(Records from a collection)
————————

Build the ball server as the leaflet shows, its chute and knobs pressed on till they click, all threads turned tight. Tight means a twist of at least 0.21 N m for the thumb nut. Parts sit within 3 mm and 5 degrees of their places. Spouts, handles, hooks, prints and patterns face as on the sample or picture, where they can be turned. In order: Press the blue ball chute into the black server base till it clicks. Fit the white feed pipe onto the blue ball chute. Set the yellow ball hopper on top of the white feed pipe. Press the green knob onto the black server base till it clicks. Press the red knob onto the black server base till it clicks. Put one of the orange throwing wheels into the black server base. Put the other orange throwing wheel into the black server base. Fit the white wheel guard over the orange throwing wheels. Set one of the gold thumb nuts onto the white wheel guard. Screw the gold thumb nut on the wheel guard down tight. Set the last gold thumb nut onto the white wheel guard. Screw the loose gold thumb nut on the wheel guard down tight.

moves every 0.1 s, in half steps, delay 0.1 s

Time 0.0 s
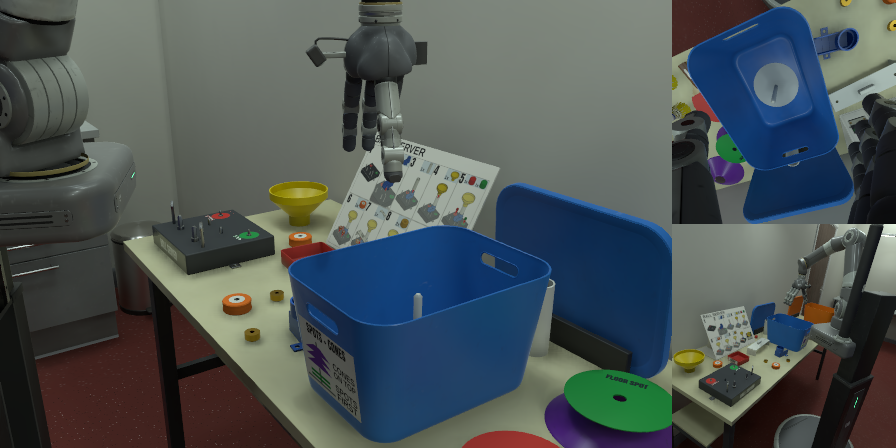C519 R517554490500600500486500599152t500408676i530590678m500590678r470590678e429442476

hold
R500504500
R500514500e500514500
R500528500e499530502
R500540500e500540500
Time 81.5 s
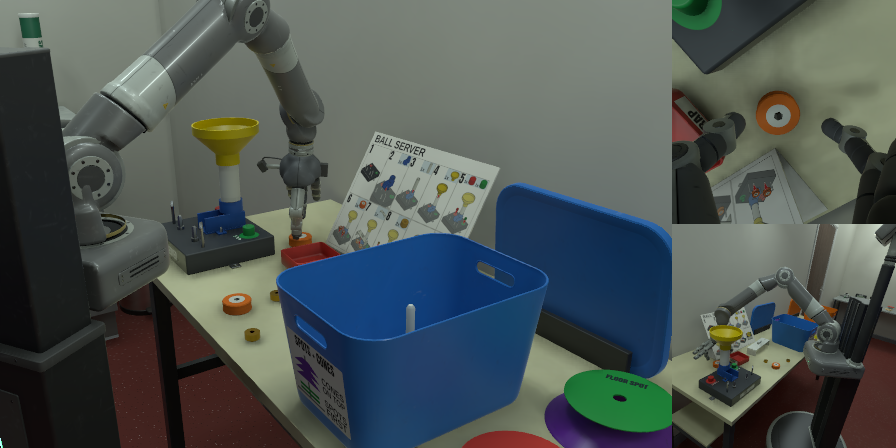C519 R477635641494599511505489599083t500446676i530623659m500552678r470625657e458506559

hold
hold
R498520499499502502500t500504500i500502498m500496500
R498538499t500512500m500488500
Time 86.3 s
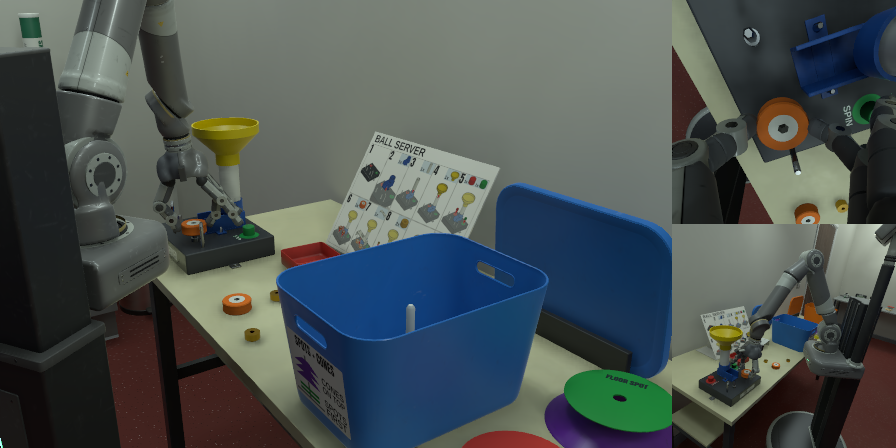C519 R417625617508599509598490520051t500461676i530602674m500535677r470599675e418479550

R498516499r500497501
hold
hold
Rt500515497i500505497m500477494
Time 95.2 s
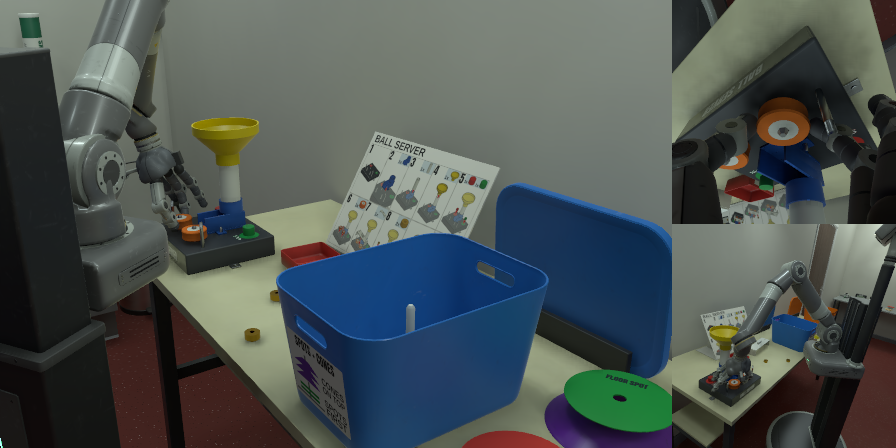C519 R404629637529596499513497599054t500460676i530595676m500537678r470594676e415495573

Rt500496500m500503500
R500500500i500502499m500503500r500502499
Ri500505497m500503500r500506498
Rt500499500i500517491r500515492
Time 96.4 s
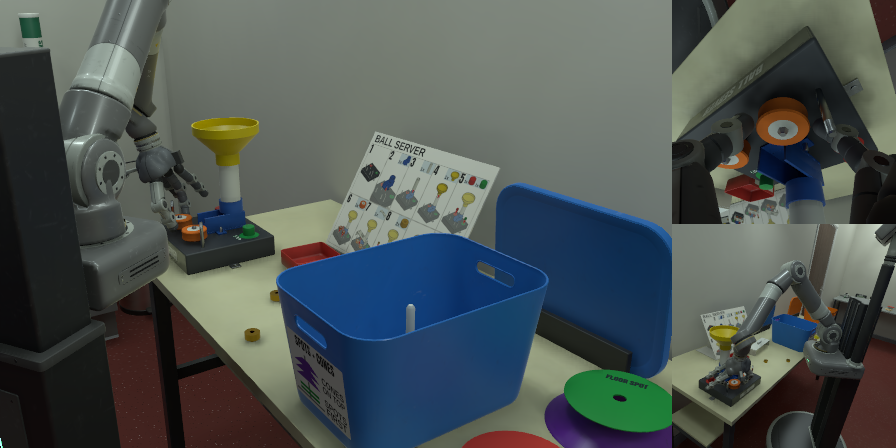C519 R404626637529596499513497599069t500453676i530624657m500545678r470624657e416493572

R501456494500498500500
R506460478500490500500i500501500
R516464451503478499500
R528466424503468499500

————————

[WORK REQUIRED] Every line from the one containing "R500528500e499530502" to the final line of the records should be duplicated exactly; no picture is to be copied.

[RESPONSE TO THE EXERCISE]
R500528500e499530502
R500540500e500540500
Time 81.5 s
C519 R477635641494599511505489599083t500446676i530623659m500552678r470625657e458506559

hold
hold
R498520499499502502500t500504500i500502498m500496500
R498538499t500512500m500488500
Time 86.3 s
C519 R417625617508599509598490520051t500461676i530602674m500535677r470599675e418479550

R498516499r500497501
hold
hold
Rt500515497i500505497m500477494
Time 95.2 s
C519 R404629637529596499513497599054t500460676i530595676m500537678r470594676e415495573

Rt500496500m500503500
R500500500i500502499m500503500r500502499
Ri500505497m500503500r500506498
Rt500499500i500517491r500515492
Time 96.4 s
C519 R404626637529596499513497599069t500453676i530624657m500545678r470624657e416493572

R501456494500498500500
R506460478500490500500i500501500
R516464451503478499500
R528466424503468499500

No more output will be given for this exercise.